Whilst we do not defend or endorse China’s business model, we do believe that over

the next five years, increasing number of other countries would start resembling

China, not because either people or the governments think that it is the right business model,

but because increasingly there are no other palatable alternatives. We essentially view public

sector hyperactivity as politics responding to a popular desire for salvation by gradually

building ‘bridges’ towards the ‘new world’. At some stage societies, economies and

technology would broadly line up. At that point, productivity growth rates would significantly

accelerate. However, this could be several decades away and in the meantime alternatives to

public sector could be either war or even more extreme societal moves towards communism,

fascism or feudalism.

What about China itself? The truly ironic twist is that whilst the rest of the world is looking

for ways to imitate what essentially is a state-driven Chinese model, China (having practiced

it for two decades) is attempting to extricate itself from its debt-fuelled investment-led growth.

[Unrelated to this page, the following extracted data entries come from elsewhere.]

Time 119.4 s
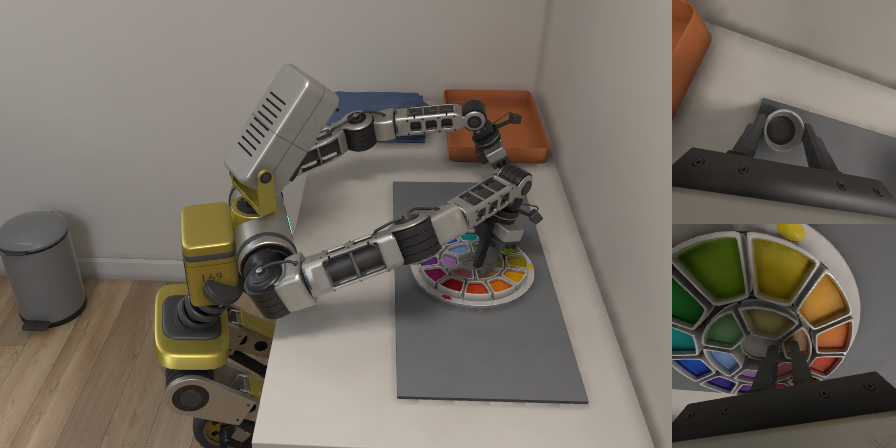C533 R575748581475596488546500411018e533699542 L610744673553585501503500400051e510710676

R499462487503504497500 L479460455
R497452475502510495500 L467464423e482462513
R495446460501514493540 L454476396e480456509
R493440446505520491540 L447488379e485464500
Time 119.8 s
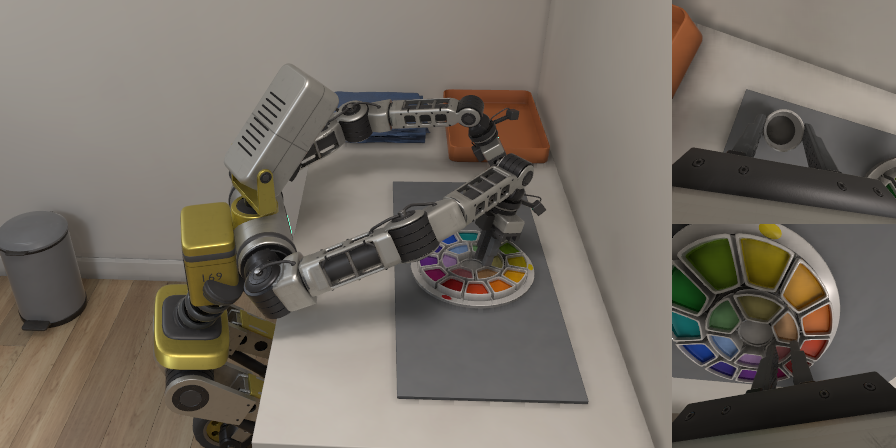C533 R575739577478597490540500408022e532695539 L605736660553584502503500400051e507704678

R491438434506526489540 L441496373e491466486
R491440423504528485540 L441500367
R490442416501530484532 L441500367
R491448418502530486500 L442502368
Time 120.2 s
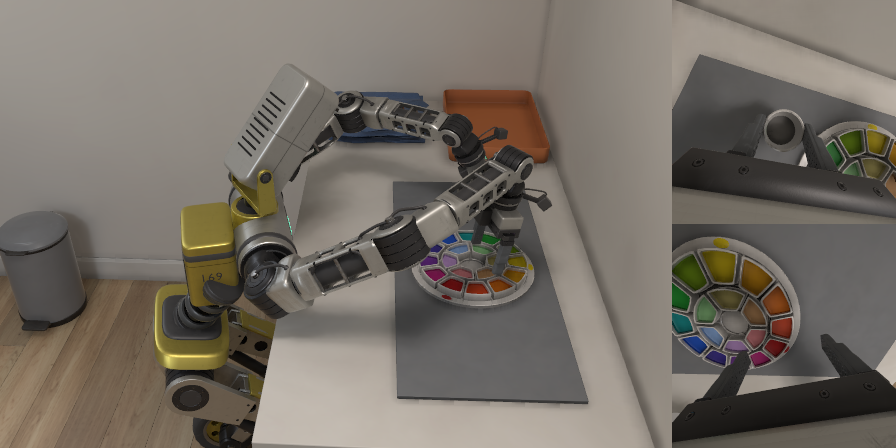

Unfortunately, having embraced public sector activism, it is almost impossible to exit, as

private sector and its signals atrophy and have difficulty standing on their own feet (witness

the challenge the West experienced in the 1970s-early 80s in exiting its own period of state

dominance and resultant stagflation).

In our view, the key challenge facing China is how to reduce importance of supply and value

chains that are likely to become much less valuable and how to accumulate sufficient ‘social

and human’ capital. As discussed in our recent note (What caught my eye? v.56 - Capital –

Time for a vegetarian diet? 11 May 2016), we believe that the key for China over the next

several years is to alter where it invests. Instead of acting as project managers, the state

should act as a steward of national resources. This involves investing in ‘small buckets’ that

accumulate into oceans, rather than focusing on large projects. The investment flows also

needs to be re-directed into ‘softer areas’, rather than infrastructure or real estate.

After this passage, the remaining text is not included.